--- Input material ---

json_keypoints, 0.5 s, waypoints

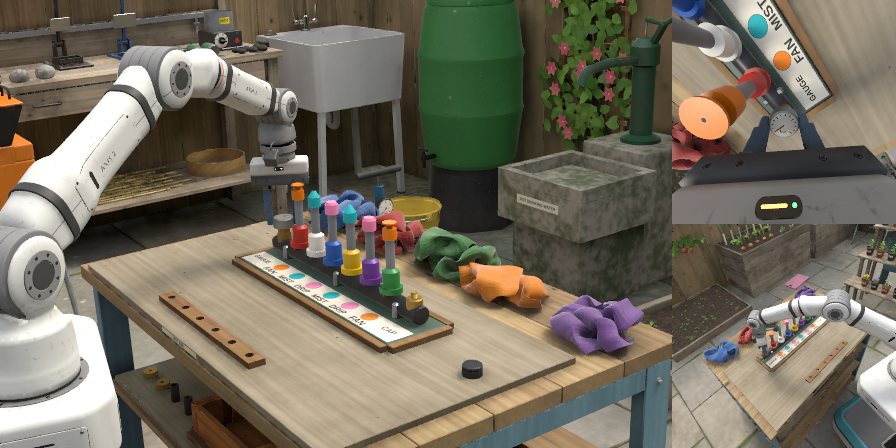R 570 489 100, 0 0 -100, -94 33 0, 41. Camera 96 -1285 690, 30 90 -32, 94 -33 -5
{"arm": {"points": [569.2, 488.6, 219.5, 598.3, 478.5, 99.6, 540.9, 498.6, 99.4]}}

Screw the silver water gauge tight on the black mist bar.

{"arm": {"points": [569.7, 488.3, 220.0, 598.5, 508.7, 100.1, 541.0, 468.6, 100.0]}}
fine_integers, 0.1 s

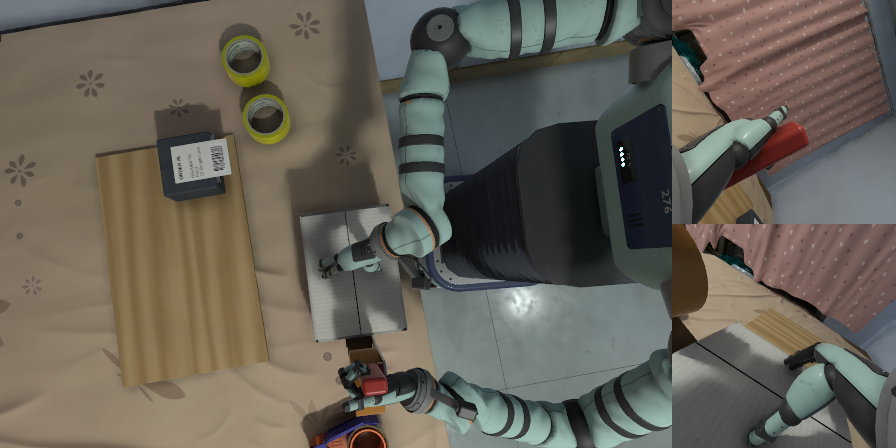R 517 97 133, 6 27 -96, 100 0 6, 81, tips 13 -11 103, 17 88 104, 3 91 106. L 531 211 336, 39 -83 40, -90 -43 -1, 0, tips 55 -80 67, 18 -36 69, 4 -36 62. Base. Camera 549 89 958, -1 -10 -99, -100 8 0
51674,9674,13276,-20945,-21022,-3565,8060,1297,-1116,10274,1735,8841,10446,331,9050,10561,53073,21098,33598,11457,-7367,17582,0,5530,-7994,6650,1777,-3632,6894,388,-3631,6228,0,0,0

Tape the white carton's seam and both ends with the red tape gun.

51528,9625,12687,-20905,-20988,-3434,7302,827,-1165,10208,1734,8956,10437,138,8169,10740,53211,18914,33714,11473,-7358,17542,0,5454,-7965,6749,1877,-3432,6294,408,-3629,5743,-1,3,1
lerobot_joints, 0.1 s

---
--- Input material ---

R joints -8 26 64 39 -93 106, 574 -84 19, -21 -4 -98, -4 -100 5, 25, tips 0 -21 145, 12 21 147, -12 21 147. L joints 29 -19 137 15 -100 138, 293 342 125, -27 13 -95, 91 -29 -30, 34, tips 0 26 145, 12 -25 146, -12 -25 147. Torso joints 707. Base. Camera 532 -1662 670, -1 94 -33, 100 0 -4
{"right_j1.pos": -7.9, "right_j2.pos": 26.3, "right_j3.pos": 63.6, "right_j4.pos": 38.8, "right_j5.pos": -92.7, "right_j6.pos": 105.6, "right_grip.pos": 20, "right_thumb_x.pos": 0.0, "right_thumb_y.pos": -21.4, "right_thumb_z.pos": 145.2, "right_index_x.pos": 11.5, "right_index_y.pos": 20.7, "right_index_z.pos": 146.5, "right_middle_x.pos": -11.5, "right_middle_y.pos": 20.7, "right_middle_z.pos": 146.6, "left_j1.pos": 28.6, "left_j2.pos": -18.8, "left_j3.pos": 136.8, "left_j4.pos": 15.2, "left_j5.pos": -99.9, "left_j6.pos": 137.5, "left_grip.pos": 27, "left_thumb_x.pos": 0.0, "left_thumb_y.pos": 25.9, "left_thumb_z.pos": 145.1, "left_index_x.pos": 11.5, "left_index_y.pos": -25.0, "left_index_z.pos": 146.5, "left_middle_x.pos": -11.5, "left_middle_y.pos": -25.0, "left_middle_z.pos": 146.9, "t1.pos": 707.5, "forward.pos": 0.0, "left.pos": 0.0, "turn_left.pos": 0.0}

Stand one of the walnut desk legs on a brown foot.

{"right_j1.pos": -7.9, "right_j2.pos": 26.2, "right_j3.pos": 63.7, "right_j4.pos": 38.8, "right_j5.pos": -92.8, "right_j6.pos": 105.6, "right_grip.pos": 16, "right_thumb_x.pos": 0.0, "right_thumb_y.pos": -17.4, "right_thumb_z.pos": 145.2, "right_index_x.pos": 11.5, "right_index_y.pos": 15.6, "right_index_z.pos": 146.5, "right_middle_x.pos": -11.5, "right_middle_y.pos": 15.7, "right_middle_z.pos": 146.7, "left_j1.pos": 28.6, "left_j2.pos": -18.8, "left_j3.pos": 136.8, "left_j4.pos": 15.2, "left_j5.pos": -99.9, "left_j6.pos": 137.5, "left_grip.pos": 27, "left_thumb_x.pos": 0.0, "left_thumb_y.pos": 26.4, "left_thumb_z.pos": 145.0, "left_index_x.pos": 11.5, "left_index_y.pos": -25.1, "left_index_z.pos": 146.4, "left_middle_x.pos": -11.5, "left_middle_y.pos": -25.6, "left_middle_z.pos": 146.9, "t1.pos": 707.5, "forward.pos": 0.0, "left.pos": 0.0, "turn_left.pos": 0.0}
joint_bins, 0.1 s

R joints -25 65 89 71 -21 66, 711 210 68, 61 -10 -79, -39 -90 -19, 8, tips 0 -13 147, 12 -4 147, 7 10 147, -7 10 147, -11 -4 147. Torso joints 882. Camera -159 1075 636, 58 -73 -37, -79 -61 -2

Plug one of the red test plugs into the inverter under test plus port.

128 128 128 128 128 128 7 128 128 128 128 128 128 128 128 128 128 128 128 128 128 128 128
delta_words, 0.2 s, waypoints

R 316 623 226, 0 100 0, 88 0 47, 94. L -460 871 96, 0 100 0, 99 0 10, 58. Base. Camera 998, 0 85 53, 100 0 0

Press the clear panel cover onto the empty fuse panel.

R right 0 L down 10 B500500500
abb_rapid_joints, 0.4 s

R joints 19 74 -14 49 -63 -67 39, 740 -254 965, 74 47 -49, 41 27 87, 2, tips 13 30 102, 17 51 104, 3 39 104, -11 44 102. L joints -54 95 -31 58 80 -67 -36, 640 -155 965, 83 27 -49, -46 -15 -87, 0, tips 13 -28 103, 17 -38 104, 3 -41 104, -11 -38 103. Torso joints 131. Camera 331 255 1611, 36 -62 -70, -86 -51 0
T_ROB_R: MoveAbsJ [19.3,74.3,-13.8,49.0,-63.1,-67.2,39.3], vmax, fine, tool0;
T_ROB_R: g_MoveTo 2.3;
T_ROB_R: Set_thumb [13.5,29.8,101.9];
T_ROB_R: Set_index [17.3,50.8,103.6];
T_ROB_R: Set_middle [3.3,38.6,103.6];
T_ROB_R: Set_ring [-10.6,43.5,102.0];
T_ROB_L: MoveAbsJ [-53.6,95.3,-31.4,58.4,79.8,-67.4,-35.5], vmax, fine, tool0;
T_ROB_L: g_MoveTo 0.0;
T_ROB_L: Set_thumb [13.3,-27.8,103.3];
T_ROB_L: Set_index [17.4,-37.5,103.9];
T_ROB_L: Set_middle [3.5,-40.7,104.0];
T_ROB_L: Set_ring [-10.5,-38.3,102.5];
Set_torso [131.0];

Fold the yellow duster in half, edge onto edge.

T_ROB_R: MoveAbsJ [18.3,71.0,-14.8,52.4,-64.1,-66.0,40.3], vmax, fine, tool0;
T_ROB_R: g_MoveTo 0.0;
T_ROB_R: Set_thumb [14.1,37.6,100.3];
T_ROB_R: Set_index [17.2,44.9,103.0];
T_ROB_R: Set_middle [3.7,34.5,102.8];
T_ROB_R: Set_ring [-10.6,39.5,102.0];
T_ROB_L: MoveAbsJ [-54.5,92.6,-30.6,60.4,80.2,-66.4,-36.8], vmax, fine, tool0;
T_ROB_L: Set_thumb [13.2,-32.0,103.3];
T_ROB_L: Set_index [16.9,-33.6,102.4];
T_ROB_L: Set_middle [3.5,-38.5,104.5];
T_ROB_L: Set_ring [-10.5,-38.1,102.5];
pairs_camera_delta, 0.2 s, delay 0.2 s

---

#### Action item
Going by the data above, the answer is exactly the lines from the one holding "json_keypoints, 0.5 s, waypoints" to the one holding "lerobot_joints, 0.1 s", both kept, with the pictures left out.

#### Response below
json_keypoints, 0.5 s, waypoints

R 570 489 100, 0 0 -100, -94 33 0, 41. Camera 96 -1285 690, 30 90 -32, 94 -33 -5
{"arm": {"points": [569.2, 488.6, 219.5, 598.3, 478.5, 99.6, 540.9, 498.6, 99.4]}}

Screw the silver water gauge tight on the black mist bar.

{"arm": {"points": [569.7, 488.3, 220.0, 598.5, 508.7, 100.1, 541.0, 468.6, 100.0]}}
fine_integers, 0.1 s

R 517 97 133, 6 27 -96, 100 0 6, 81, tips 13 -11 103, 17 88 104, 3 91 106. L 531 211 336, 39 -83 40, -90 -43 -1, 0, tips 55 -80 67, 18 -36 69, 4 -36 62. Base. Camera 549 89 958, -1 -10 -99, -100 8 0
51674,9674,13276,-20945,-21022,-3565,8060,1297,-1116,10274,1735,8841,10446,331,9050,10561,53073,21098,33598,11457,-7367,17582,0,5530,-7994,6650,1777,-3632,6894,388,-3631,6228,0,0,0

Tape the white carton's seam and both ends with the red tape gun.

51528,9625,12687,-20905,-20988,-3434,7302,827,-1165,10208,1734,8956,10437,138,8169,10740,53211,18914,33714,11473,-7358,17542,0,5454,-7965,6749,1877,-3432,6294,408,-3629,5743,-1,3,1
lerobot_joints, 0.1 s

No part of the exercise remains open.